The Company had cash, cash equivalents and marketable securities of $21.3 million, current liabilities of $1.4 million and working capital of $20.2 million as of June 30, 2021, compared to $27.5 million in cash, cash equivalents and marketable securities, $2.0 million in current liabilities and $25.9 million in working capital as of December 31, 2020. The decreases in combined cash, cash equivalents and marketable securities and in working capital are due primarily to increased clinical study costs associated with preparing for the ReMEDy2 Phase 2/3 stroke study, costs related to the REDUX Phase 2 CKD study and increased costs related manufacturing development.

Net cash used in operating activities for the six months ended June 30, 2021 was $6.4 million compared to $3.8 million for the six months ended June 30, 2020. This increase relates primarily to the increase in the net loss, partially offset by non-cash share-based compensation and the effects of the changes in operating assets and liabilities.

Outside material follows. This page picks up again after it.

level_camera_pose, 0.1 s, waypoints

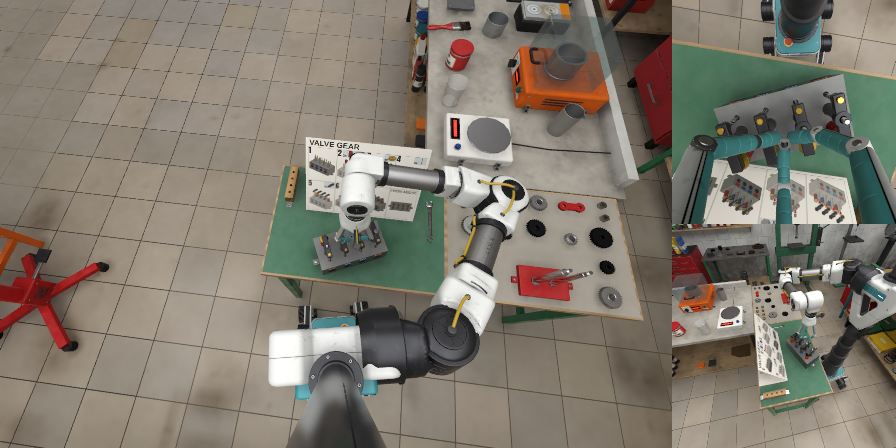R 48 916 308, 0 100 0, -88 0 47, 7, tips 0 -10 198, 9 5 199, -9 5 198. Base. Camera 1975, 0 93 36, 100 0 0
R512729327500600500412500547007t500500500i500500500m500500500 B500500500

Conference Call and Webcast Information

DiaMedica Management will host a conference call and webcast to discuss its business update and second quarter 2021 financial results on Thursday, August 12, 2021, at 7:00AM Central Time:

Interested parties may access the conference call by dialing in or listening to the simultaneous webcast. Listeners should log on to the website or dial in 15 minutes prior to the call. The webcast will remain available for play back on DiaMedica’s website, under investor relations – events and presentations, following the earnings call and for 12 months thereafter. A telephonic replay of the conference call will be available until August 19, 2021, by dialing (800) 585-8367 (US Toll Free), (416) 621-4642 (International), and entering the replay passcode: 4148874.

About DM199

DM199 is a recombinant (synthetic) form of human tissue kallikrein-1 (KLK1). KLK1 is a serine protease (protein) that plays an important role in the regulation of diverse physiological processes including blood flow, inflammation, fibrosis, oxidative stress and neurogenesis via a molecular mechanism that increases production of nitric oxide and prostaglandin. KLK1 deficiency may play a role in multiple vascular and fibrotic diseases such as chronic kidney disease, retinopathy, stroke, vascular dementia, and resistant hypertension where current treatment options are limited or ineffective. DiaMedica is the first company to have developed a recombinant form of the KLK1 protein. The KLK1 protein, produced from porcine pancreas and human urine, has been used to treat patients in Japan, China and South Korea for decades. DM199 is currently being studied in patients with acute ischemic stroke and patients with chronic kidney disease.